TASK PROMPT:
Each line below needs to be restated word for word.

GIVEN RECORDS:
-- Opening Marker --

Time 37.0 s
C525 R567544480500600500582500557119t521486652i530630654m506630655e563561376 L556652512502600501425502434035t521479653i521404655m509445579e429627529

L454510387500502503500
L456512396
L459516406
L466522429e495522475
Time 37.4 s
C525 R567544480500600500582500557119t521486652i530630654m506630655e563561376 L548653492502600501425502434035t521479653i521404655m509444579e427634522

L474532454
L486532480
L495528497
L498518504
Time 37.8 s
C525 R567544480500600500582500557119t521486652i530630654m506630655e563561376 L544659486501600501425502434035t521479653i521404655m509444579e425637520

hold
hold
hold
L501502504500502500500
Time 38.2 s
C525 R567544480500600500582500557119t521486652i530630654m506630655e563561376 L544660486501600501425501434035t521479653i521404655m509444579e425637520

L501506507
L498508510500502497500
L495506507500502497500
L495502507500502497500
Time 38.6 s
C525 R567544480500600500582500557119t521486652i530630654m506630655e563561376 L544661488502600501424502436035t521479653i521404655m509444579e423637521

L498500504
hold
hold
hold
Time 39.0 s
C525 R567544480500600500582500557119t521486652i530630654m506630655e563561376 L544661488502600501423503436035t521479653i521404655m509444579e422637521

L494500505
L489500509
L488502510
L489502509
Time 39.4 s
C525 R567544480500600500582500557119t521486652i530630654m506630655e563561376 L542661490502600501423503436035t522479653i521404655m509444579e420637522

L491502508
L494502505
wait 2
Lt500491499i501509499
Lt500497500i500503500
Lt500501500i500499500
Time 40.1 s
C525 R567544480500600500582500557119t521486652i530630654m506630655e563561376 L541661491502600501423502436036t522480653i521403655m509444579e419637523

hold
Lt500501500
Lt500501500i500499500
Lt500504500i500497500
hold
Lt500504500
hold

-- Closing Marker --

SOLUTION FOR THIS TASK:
Time 37.0 s
C525 R567544480500600500582500557119t521486652i530630654m506630655e563561376 L556652512502600501425502434035t521479653i521404655m509445579e429627529

L454510387500502503500
L456512396
L459516406
L466522429e495522475
Time 37.4 s
C525 R567544480500600500582500557119t521486652i530630654m506630655e563561376 L548653492502600501425502434035t521479653i521404655m509444579e427634522

L474532454
L486532480
L495528497
L498518504
Time 37.8 s
C525 R567544480500600500582500557119t521486652i530630654m506630655e563561376 L544659486501600501425502434035t521479653i521404655m509444579e425637520

hold
hold
hold
L501502504500502500500
Time 38.2 s
C525 R567544480500600500582500557119t521486652i530630654m506630655e563561376 L544660486501600501425501434035t521479653i521404655m509444579e425637520

L501506507
L498508510500502497500
L495506507500502497500
L495502507500502497500
Time 38.6 s
C525 R567544480500600500582500557119t521486652i530630654m506630655e563561376 L544661488502600501424502436035t521479653i521404655m509444579e423637521

L498500504
hold
hold
hold
Time 39.0 s
C525 R567544480500600500582500557119t521486652i530630654m506630655e563561376 L544661488502600501423503436035t521479653i521404655m509444579e422637521

L494500505
L489500509
L488502510
L489502509
Time 39.4 s
C525 R567544480500600500582500557119t521486652i530630654m506630655e563561376 L542661490502600501423503436035t522479653i521404655m509444579e420637522

L491502508
L494502505
wait 2
Lt500491499i501509499
Lt500497500i500503500
Lt500501500i500499500
Time 40.1 s
C525 R567544480500600500582500557119t521486652i530630654m506630655e563561376 L541661491502600501423502436036t522480653i521403655m509444579e419637523

hold
Lt500501500
Lt500501500i500499500
Lt500504500i500497500
hold
Lt500504500
hold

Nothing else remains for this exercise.